Услышав эту тираду, я вздрогнула и обернулась.
– Я не ищу неприятностей. Идите, куда шли, – в пустом переулке мой голос звучал приглушённо и даже почти не дрожал, хотя истерика уже подкатила к горлу.
«Дыши, Ма́рика, дыши, – мысленно повторяла я про себя. – Ничего страшного. Это же обычная шпана. Они далеко, а до конца переулка всего пара десятков метров».
Повторяя про себя эти слова, как мантру, я сделала несколько осторожных шагов в сторону выхода. Гопники переглянулись и рванули ко мне. Почти не сомневаясь, что ничем хорошим это не закончится, я развернулась и побежала.
Несколько шагов, чужое дыхание в затылок, резкий рывок за запястье, глухой удар всем телом о кирпичную стену – и всё, мою жизнь можно считать конченой. Я знала, что будет дальше.
О намерениях парней свидетельствовали их наглые руки, которые рвали на мне тонкую летнюю блузку и расстёгивали пуговицу на джинсах. Все их действия сопровождались неприличными возгласами:
– Ха, Дэн, глянь, у малышки красный лифчик! Ты же любишь красный, Дэн?
– А на труселя дашь глянуть, цыпа? А под труселя?
И гогот, жуткий издевательский гогот.
Я не кричала, просто не могла. Горло сжал такой спазм, что не было возможности даже нормально вдохнуть.
Всё повторялось! Весь когда-то пережитый ужас, тщательно похороненный в самых глубинах сознания, возвращался, накрывая тягучей волной, выжигая кислород из лёгких и сбивая с ног.
Колени подогнулись, руки затряслись, в голове разлился вакуум. Не было ни единой трезвой мысли, ни одной разумной идеи, ни-че-го!
Только память услужливо подсовывала воспоминания пятилетней давности, а визгливый голос матери кричал в голове:
«Сука, это ты виновата! Ты! Ты его соблазнила, вертихвостка! Дрянь!»
А я только плакала, прижимала руки к груди, пытаясь унять нарастающую тупую боль и шептала:
«Мамочка, прости меня! Я не виновата!»
В этот момент моего отчима под конвоем выводили из зала суда. Двадцать пять лет строгого режима. Для пятидесятилетнего мужика – это почти как смертный приговор. Если он выживет и выйдет из тюрьмы, то от жизни у него уже почти ничего не останется.
Если бы папа был жив, то всё в моей жизни сложилось бы по-другому. Но папы не стало, едва мне исполнилось одиннадцать. Он не умер и не погиб. Он просто пропал. Ушёл в очередной раз сдавать кровь и не вернулся. Мама сказала, что папы больше нет, и эту тему я никогда не должна поднимать.
Один раз она проговорилась соседке, что получает какие-то деньги, якобы по потере кормильца. Но видимо, сумма была недостаточной для безбедной жизни, потому что спустя всего два года мама нашла себе нового «кормильца».

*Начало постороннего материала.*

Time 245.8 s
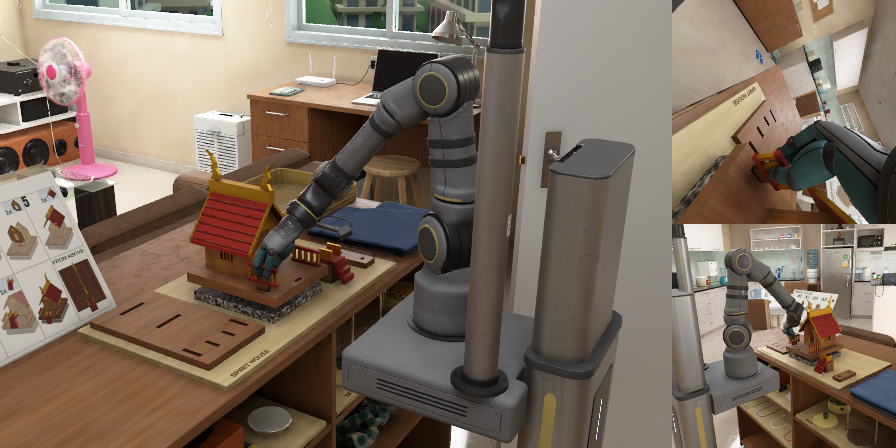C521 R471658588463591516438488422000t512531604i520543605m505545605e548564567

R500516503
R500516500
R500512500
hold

Своего отчима я боялась с первого дня, как он появился у нас. Мне тогда было тринадцать, и у меня как раз начала меняться фигура.

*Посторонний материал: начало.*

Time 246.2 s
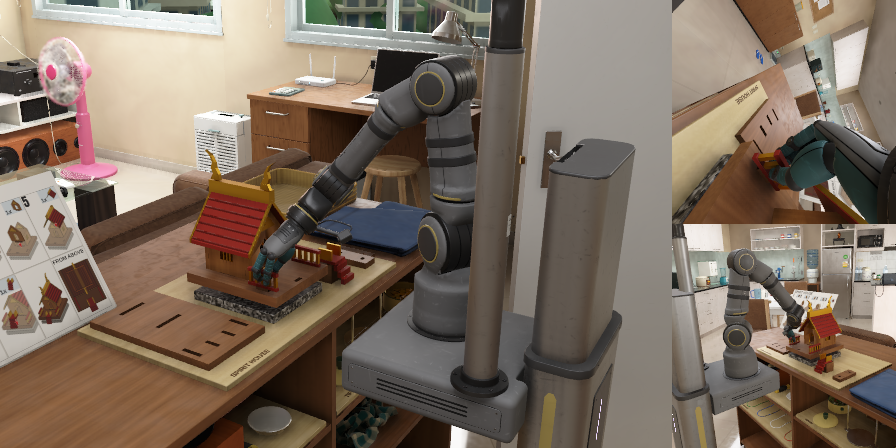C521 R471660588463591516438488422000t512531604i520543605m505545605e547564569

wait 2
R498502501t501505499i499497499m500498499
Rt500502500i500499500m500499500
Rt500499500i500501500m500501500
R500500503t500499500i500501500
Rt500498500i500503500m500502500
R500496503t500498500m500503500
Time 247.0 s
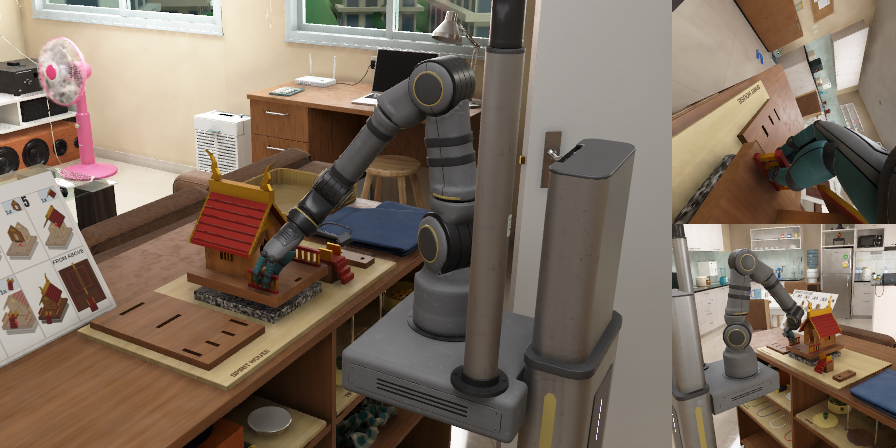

Частенько, когда мама не видела, отчим пытался меня ущипнуть или прижать к себе. При этом он тяжело дышал и странно смотрел. Сказать матери о домогательствах я стеснялась, хотя она итак видела, каким масленым взглядом он меня периодически окидывал.
А однажды отчим придавил меня к стене и стал лапать везде, где доставали руки. Хорошо, что в тот момент зазвонил телефон. Отчим дёрнулся и ослабил хватку, а я тут же рванула на улицу, где и проторчала дотемна, пока не вернулась мать.